India's ₹11,000-crore PLI boosts container manufacturing.

01 Aug 2023

The Ministry of Ports, Shipping and Waterways has introduced a ₹11,000-crore Production-Linked Incentive (PLI) scheme aimed at transforming India into a prominent shipping container manufacturing center, competing with China and catering to at least 10% of global liners' demand. The scheme, spanning nine years, will offer incentives during the initial five years, gradually decreasing over the subsequent four years. This move responds to the severe shortage of shipping containers since October 2020, which disrupted the global supply chain due to the pandemic.

The PLI scheme proposes two incentive structures: one based on the price difference between Indian and international manufacturers, and the other involving a differential calculation if beneficiaries fail to achieve incremental production.

Financial estimates indicate an outlay of ₹32 crore in the first year, increasing to ₹880 crore in the third year, before eventually tapering down to ₹550 crore in the ninth year.
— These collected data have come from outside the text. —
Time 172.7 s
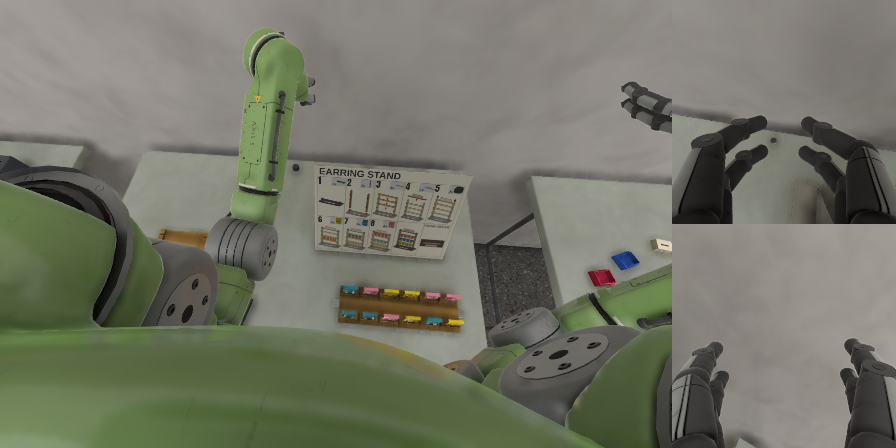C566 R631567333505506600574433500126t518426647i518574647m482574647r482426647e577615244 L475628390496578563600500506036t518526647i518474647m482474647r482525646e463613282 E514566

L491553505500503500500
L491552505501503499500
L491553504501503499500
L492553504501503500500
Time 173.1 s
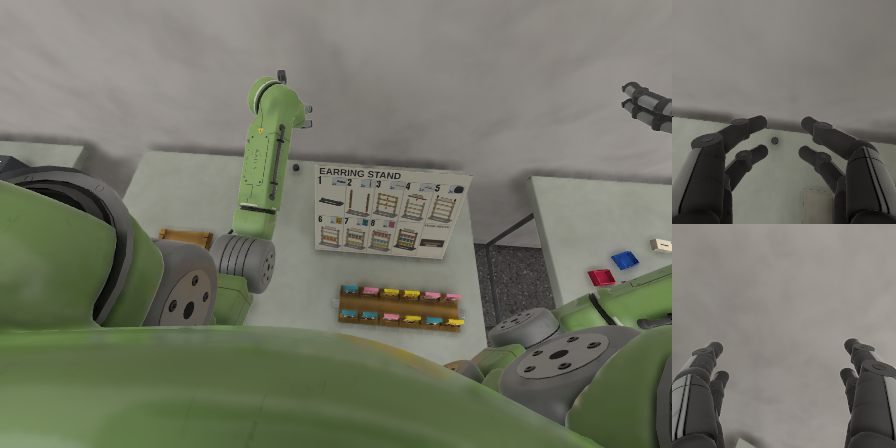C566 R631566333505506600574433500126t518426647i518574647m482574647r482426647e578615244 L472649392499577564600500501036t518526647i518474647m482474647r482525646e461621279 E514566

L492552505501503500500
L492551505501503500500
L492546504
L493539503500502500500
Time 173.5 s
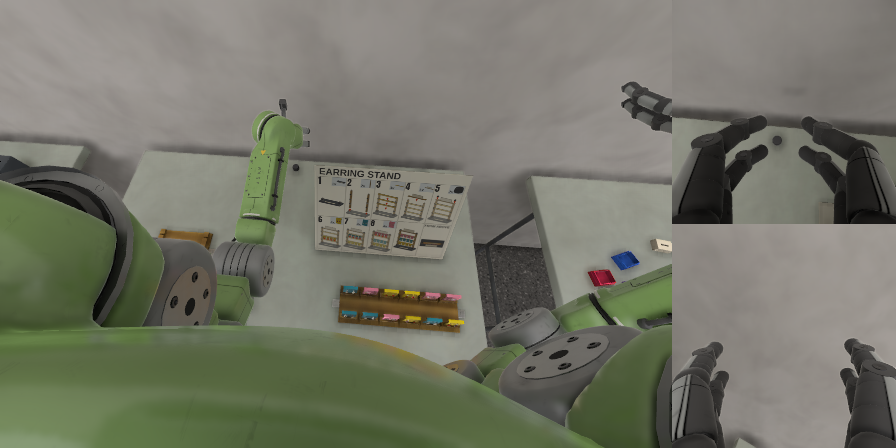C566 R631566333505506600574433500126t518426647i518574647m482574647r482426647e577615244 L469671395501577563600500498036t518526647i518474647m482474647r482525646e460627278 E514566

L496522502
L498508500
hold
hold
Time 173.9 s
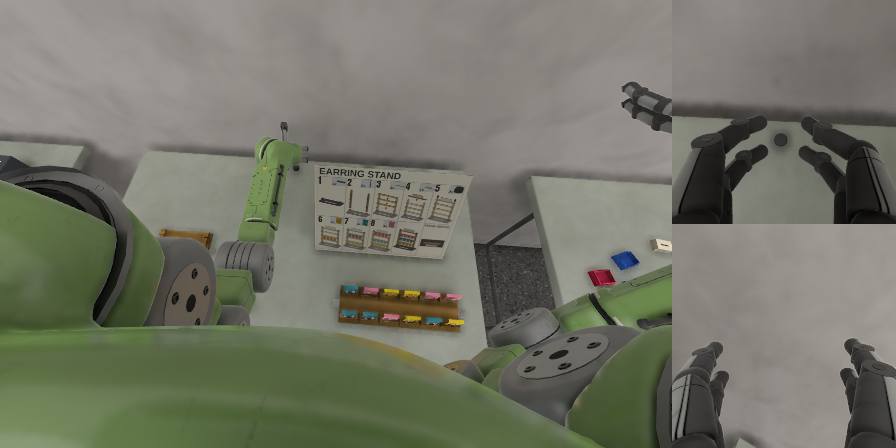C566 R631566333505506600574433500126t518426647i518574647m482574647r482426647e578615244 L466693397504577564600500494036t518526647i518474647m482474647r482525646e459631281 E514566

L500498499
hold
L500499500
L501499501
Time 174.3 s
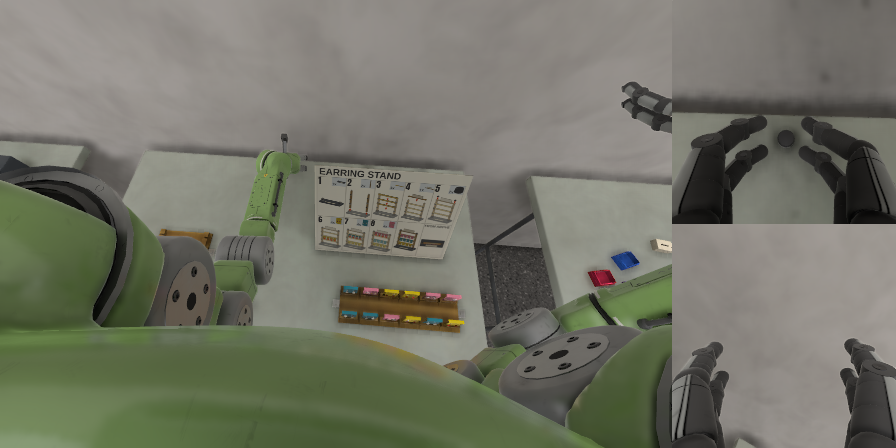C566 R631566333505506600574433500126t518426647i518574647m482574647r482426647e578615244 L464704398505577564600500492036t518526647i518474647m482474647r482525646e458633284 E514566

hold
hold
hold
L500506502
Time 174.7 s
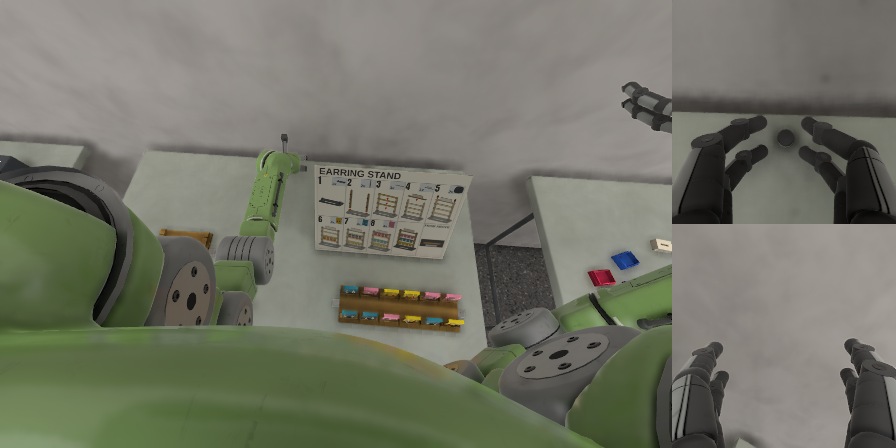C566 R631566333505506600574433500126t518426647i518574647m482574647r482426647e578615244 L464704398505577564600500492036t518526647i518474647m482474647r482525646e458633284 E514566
The initial two years are designated as an "incubation stage" to facilitate the establishment of manufacturing facilities.

Given China's dominance in international container manufacturing, constituting around 90% of global demand, India's PLI scheme aims to counter this dependence by creating a domestic manufacturing ecosystem. This aligns with the growing trend of the "China plus one" strategy adopted by companies to diversify supply chains and reduce risks. The scheme underscores India's aspirations to bolster its container manufacturing sector, enhancing self-reliance and resilience in the face of global disruptions.